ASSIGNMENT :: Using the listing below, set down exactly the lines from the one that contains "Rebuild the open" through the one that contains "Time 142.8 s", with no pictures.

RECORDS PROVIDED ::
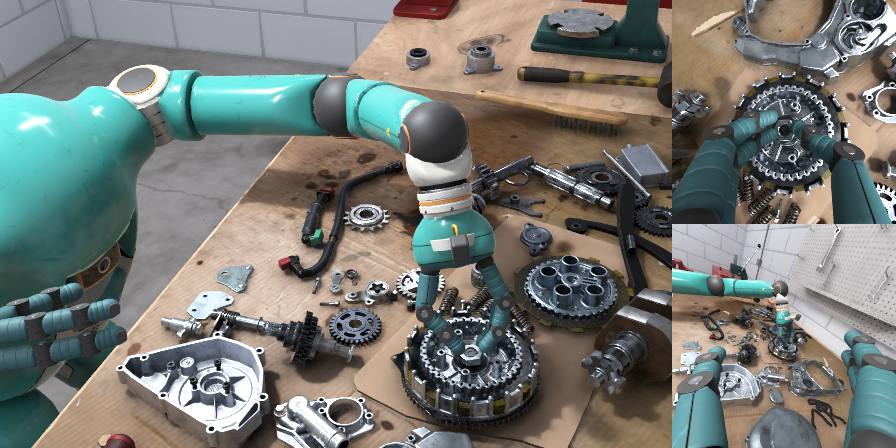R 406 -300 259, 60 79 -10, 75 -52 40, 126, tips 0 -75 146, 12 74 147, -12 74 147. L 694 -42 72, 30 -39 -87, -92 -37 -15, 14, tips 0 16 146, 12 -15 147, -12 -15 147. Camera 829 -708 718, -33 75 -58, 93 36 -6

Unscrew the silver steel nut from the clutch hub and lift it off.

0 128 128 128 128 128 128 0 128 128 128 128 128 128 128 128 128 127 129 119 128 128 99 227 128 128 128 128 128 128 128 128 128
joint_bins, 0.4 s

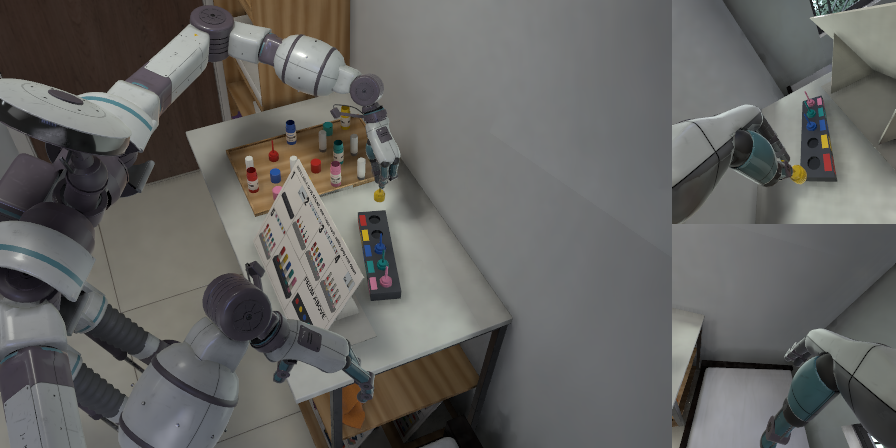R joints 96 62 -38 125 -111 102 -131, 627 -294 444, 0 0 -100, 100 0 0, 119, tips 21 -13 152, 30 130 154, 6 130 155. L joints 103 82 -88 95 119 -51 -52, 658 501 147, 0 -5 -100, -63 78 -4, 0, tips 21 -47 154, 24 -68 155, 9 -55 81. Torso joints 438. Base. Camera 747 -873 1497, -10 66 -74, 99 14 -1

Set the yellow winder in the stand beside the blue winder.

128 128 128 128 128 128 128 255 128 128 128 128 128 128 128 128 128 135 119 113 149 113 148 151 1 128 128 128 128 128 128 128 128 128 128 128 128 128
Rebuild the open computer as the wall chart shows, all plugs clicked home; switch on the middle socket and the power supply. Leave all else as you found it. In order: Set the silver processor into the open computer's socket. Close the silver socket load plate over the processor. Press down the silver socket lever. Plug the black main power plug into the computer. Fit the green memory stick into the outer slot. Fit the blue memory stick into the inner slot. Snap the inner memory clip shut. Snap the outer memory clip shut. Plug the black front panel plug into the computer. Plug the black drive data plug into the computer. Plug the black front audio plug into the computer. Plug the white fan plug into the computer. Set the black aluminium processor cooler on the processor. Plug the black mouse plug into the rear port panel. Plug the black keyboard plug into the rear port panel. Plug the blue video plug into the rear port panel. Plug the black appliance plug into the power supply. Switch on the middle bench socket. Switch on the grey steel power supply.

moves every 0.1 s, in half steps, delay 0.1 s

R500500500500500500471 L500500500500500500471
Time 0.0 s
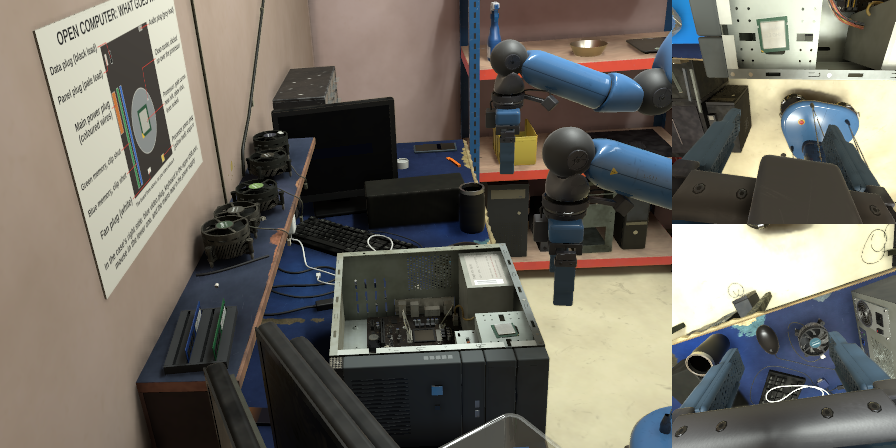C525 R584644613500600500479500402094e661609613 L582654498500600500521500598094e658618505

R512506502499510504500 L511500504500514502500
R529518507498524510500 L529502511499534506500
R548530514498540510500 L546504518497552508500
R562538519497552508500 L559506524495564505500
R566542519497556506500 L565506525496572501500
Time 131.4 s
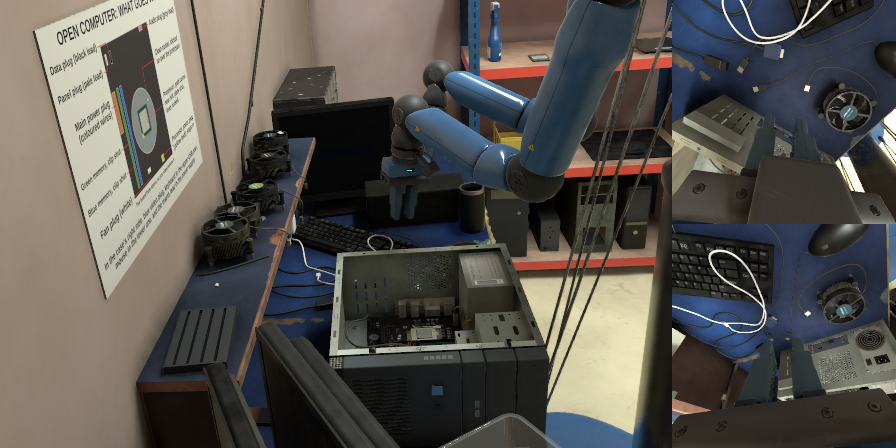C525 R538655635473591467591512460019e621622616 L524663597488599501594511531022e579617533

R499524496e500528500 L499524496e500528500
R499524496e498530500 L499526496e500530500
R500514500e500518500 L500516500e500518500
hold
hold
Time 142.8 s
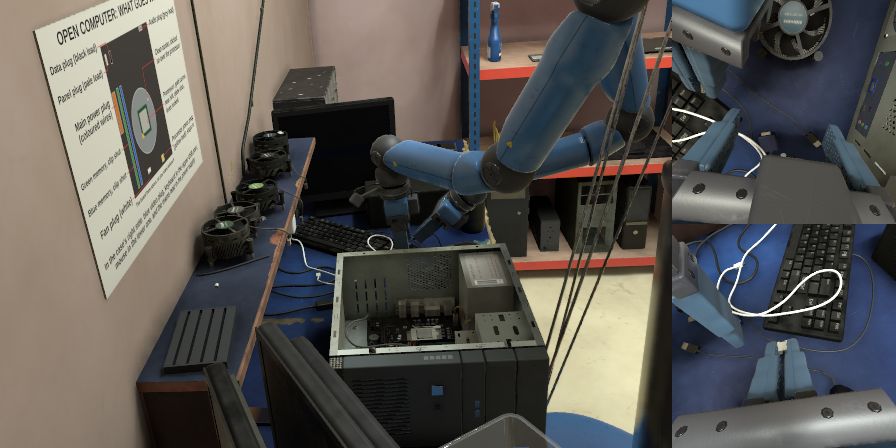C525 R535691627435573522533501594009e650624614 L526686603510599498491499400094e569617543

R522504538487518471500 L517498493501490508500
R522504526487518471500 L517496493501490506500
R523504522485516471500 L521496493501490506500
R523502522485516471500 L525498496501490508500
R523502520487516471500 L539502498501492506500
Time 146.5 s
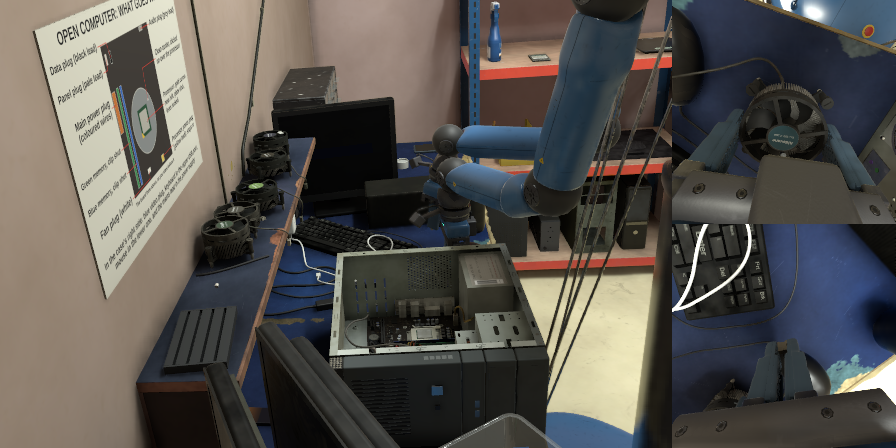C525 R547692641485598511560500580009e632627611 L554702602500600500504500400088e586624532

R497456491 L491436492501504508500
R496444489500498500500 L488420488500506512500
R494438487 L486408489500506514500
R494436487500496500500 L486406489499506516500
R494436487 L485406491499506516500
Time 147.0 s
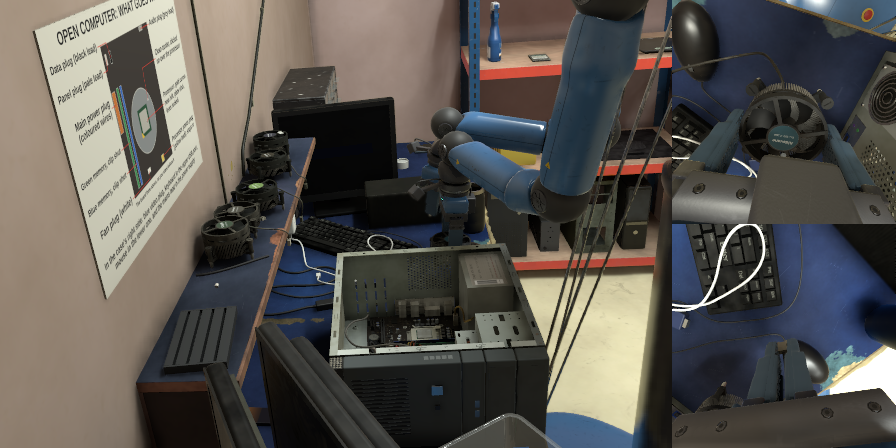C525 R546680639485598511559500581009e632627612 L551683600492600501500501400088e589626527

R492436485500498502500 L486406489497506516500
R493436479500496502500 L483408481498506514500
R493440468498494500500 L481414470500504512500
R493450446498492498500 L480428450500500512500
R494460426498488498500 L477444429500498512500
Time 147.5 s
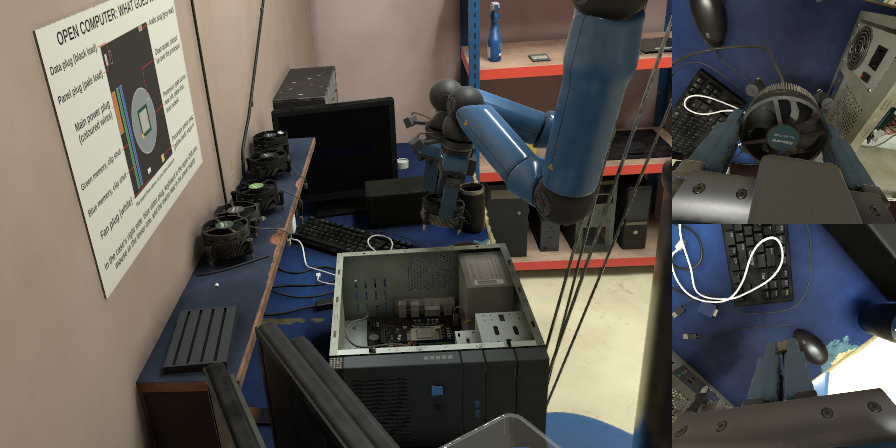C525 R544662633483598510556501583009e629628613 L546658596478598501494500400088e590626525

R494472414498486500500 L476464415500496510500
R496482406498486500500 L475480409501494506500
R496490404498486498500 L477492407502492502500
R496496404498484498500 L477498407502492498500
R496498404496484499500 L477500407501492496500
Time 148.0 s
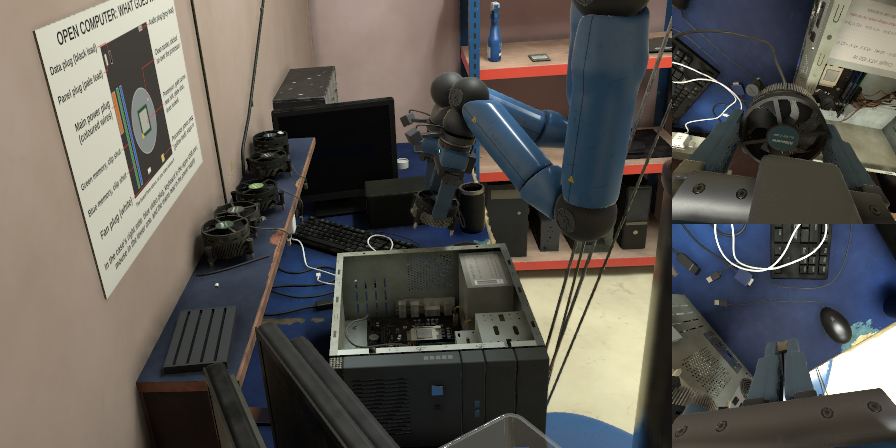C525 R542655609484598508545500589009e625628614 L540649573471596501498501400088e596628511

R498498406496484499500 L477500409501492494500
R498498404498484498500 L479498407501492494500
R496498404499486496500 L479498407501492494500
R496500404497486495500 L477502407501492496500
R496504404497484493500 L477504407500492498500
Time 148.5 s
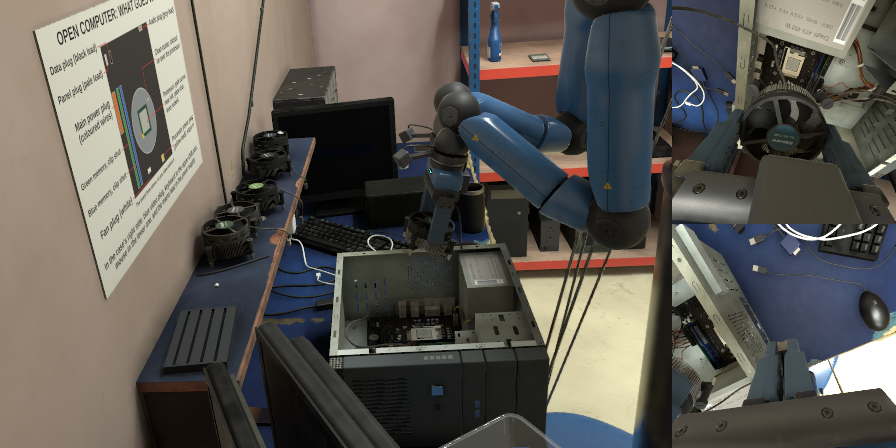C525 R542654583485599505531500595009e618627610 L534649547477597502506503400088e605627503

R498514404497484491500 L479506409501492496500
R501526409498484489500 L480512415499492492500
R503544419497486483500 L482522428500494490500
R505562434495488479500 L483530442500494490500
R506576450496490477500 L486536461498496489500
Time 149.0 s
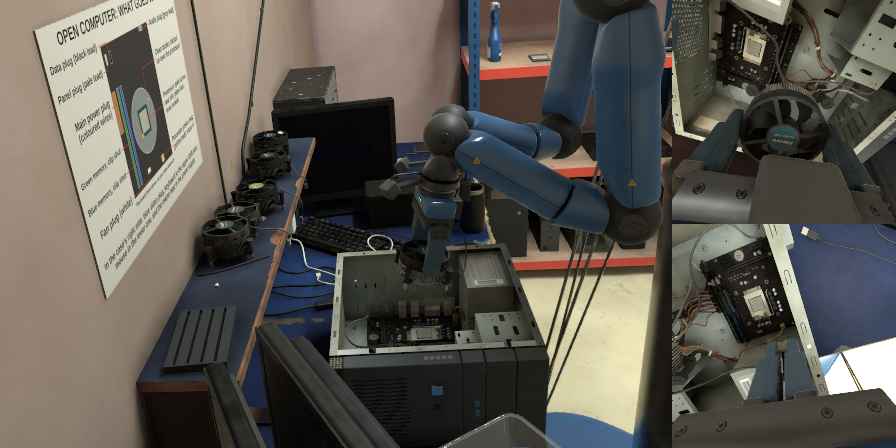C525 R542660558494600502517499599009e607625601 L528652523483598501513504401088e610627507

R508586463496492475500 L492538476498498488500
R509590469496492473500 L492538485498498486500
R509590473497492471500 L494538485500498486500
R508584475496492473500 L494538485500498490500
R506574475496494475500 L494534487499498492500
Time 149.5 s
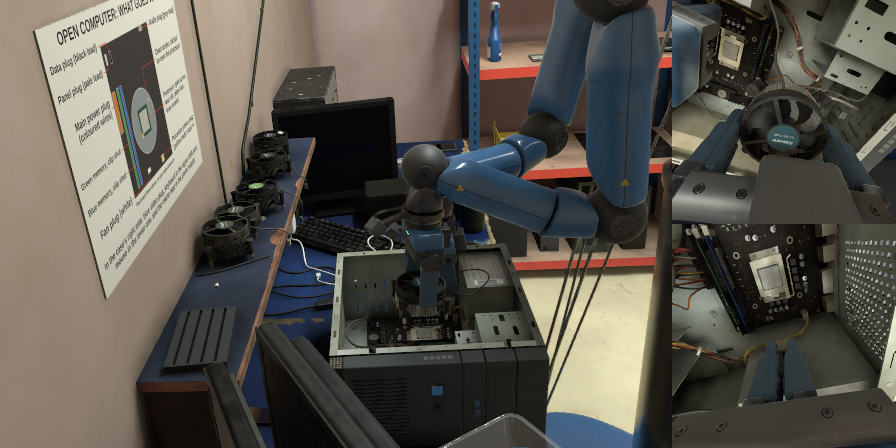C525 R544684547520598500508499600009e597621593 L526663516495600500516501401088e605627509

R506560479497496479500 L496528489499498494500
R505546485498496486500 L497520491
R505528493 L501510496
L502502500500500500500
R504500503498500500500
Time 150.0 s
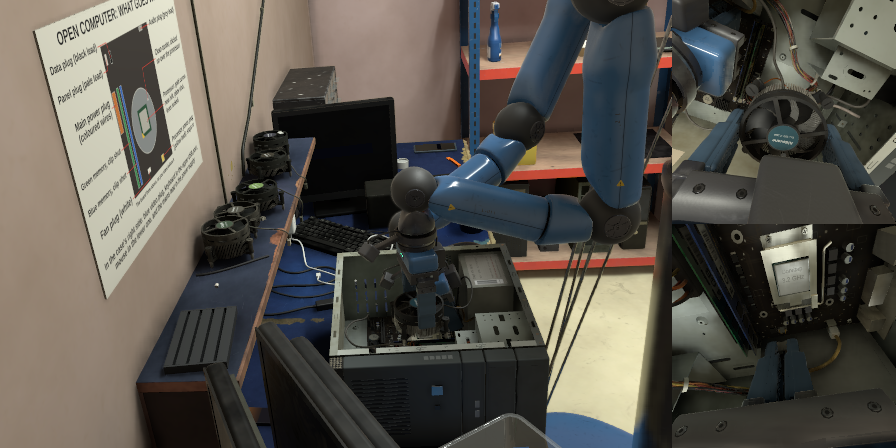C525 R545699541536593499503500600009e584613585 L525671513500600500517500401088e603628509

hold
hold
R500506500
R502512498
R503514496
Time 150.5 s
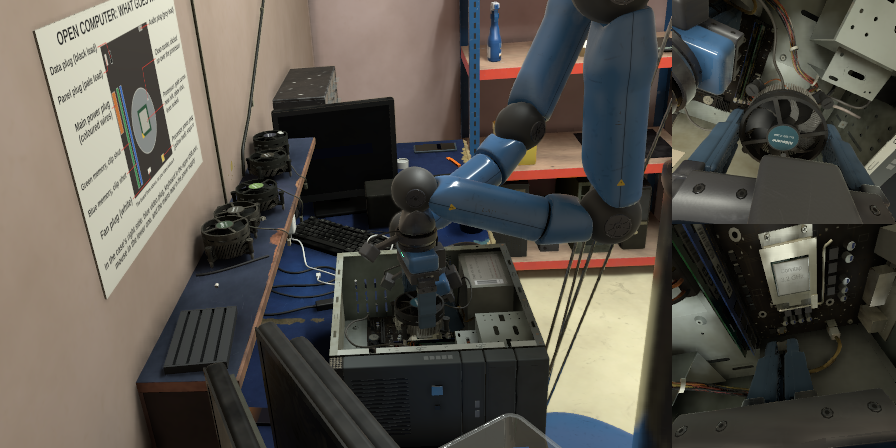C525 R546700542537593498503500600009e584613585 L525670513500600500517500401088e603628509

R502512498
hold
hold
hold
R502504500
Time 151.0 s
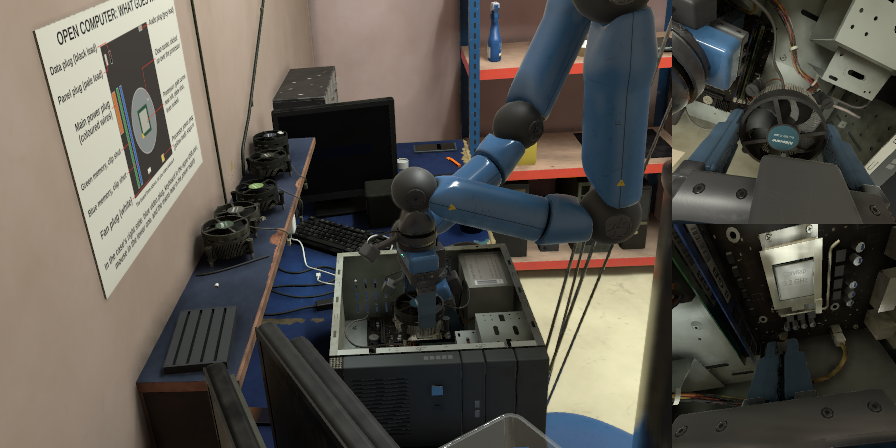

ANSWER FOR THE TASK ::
Rebuild the open computer as the wall chart shows, all plugs clicked home; switch on the middle socket and the power supply. Leave all else as you found it. In order: Set the silver processor into the open computer's socket. Close the silver socket load plate over the processor. Press down the silver socket lever. Plug the black main power plug into the computer. Fit the green memory stick into the outer slot. Fit the blue memory stick into the inner slot. Snap the inner memory clip shut. Snap the outer memory clip shut. Plug the black front panel plug into the computer. Plug the black drive data plug into the computer. Plug the black front audio plug into the computer. Plug the white fan plug into the computer. Set the black aluminium processor cooler on the processor. Plug the black mouse plug into the rear port panel. Plug the black keyboard plug into the rear port panel. Plug the blue video plug into the rear port panel. Plug the black appliance plug into the power supply. Switch on the middle bench socket. Switch on the grey steel power supply.

moves every 0.1 s, in half steps, delay 0.1 s

R500500500500500500471 L500500500500500500471
Time 0.0 s
C525 R584644613500600500479500402094e661609613 L582654498500600500521500598094e658618505

R512506502499510504500 L511500504500514502500
R529518507498524510500 L529502511499534506500
R548530514498540510500 L546504518497552508500
R562538519497552508500 L559506524495564505500
R566542519497556506500 L565506525496572501500
Time 131.4 s
C525 R538655635473591467591512460019e621622616 L524663597488599501594511531022e579617533

R499524496e500528500 L499524496e500528500
R499524496e498530500 L499526496e500530500
R500514500e500518500 L500516500e500518500
hold
hold
Time 142.8 s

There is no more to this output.